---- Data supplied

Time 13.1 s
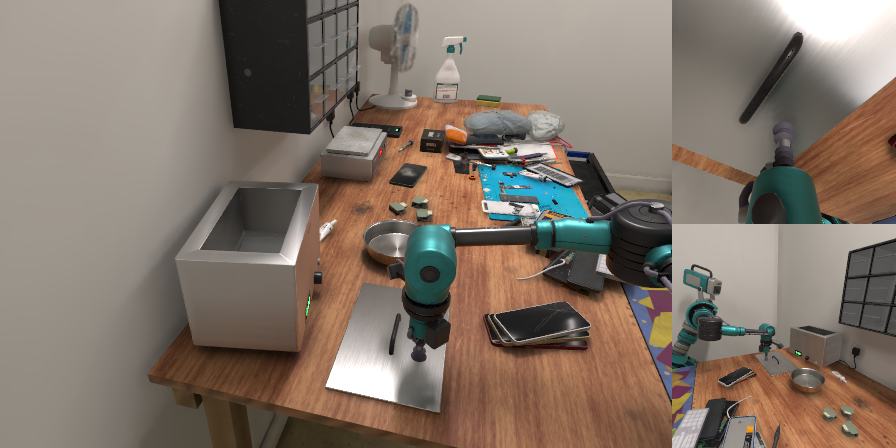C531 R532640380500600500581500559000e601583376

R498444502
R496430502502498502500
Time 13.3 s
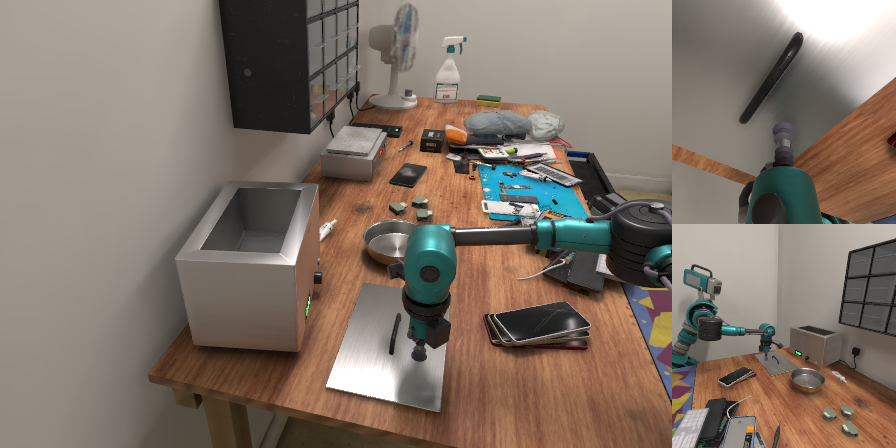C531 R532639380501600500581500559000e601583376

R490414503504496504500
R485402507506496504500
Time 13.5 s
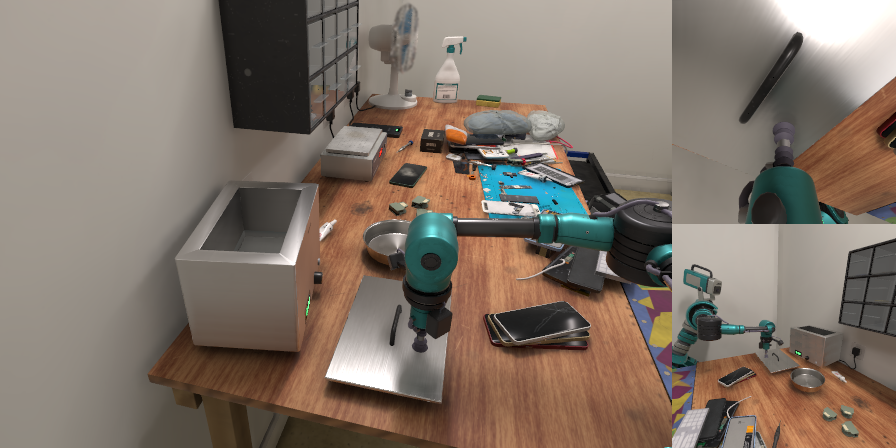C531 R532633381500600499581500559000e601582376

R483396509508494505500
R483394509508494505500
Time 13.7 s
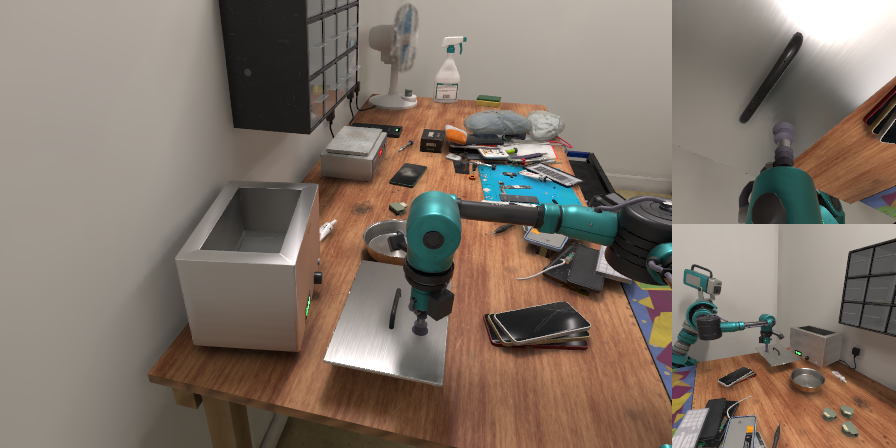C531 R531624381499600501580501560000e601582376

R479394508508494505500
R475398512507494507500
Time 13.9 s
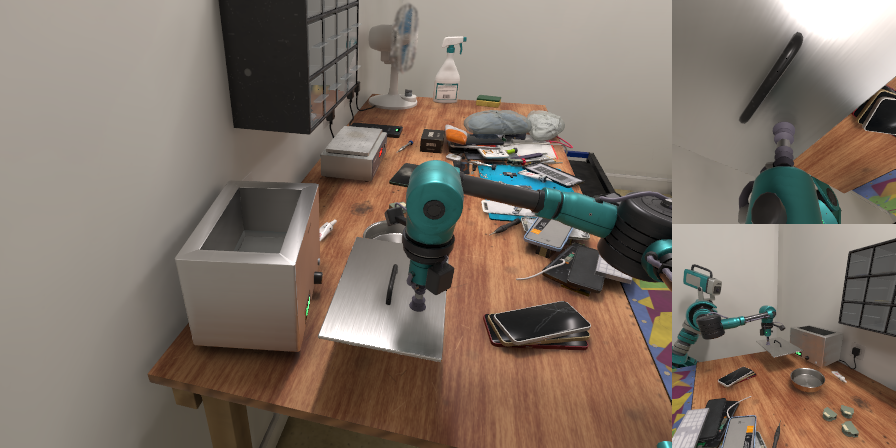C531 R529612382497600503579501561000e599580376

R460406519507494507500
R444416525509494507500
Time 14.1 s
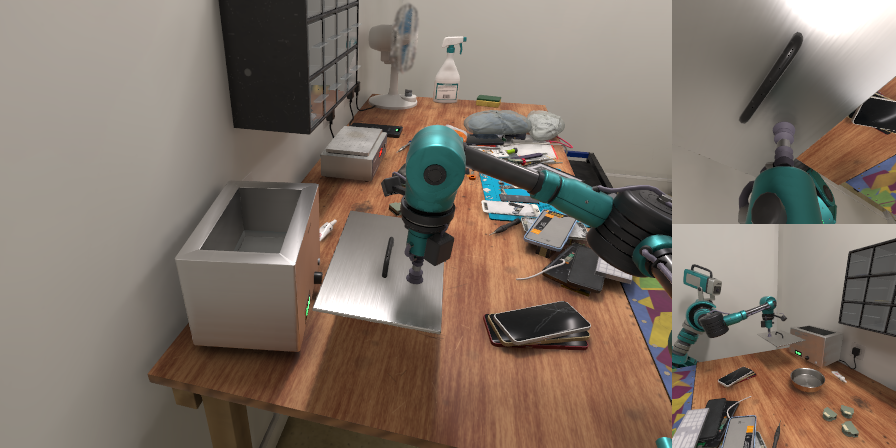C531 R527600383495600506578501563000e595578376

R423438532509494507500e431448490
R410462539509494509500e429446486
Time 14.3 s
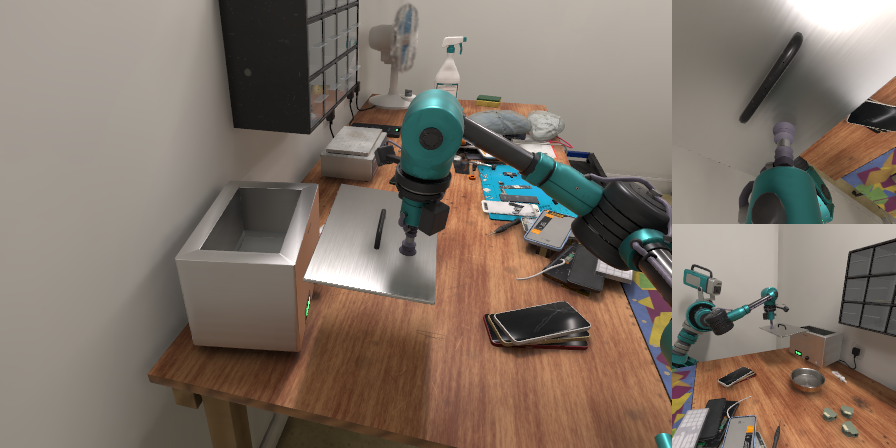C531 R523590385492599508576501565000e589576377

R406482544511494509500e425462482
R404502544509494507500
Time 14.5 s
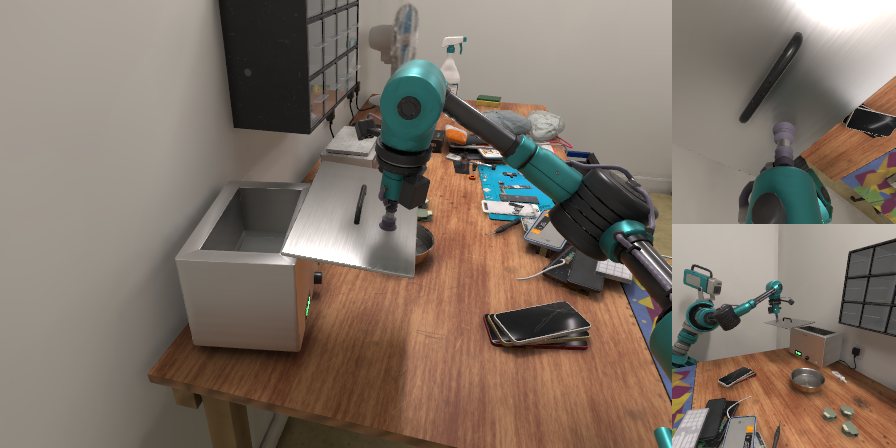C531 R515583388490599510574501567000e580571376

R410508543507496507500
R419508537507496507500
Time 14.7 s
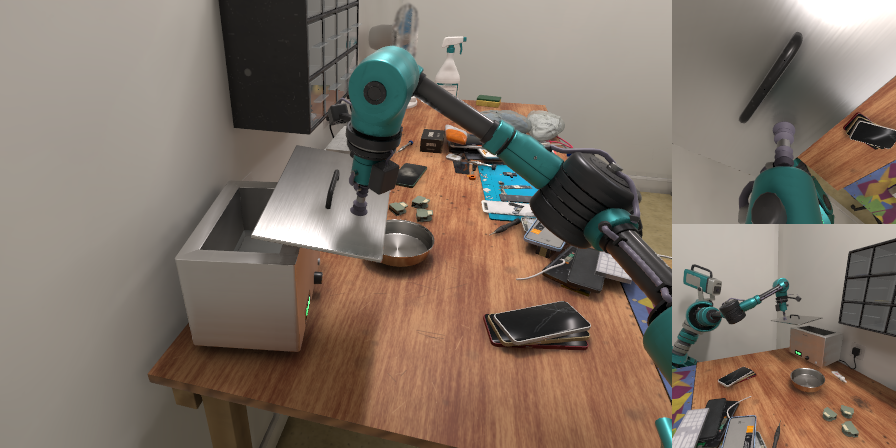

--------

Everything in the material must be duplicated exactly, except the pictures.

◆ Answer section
Time 13.1 s
C531 R532640380500600500581500559000e601583376

R498444502
R496430502502498502500
Time 13.3 s
C531 R532639380501600500581500559000e601583376

R490414503504496504500
R485402507506496504500
Time 13.5 s
C531 R532633381500600499581500559000e601582376

R483396509508494505500
R483394509508494505500
Time 13.7 s
C531 R531624381499600501580501560000e601582376

R479394508508494505500
R475398512507494507500
Time 13.9 s
C531 R529612382497600503579501561000e599580376

R460406519507494507500
R444416525509494507500
Time 14.1 s
C531 R527600383495600506578501563000e595578376

R423438532509494507500e431448490
R410462539509494509500e429446486
Time 14.3 s
C531 R523590385492599508576501565000e589576377

R406482544511494509500e425462482
R404502544509494507500
Time 14.5 s
C531 R515583388490599510574501567000e580571376

R410508543507496507500
R419508537507496507500
Time 14.7 s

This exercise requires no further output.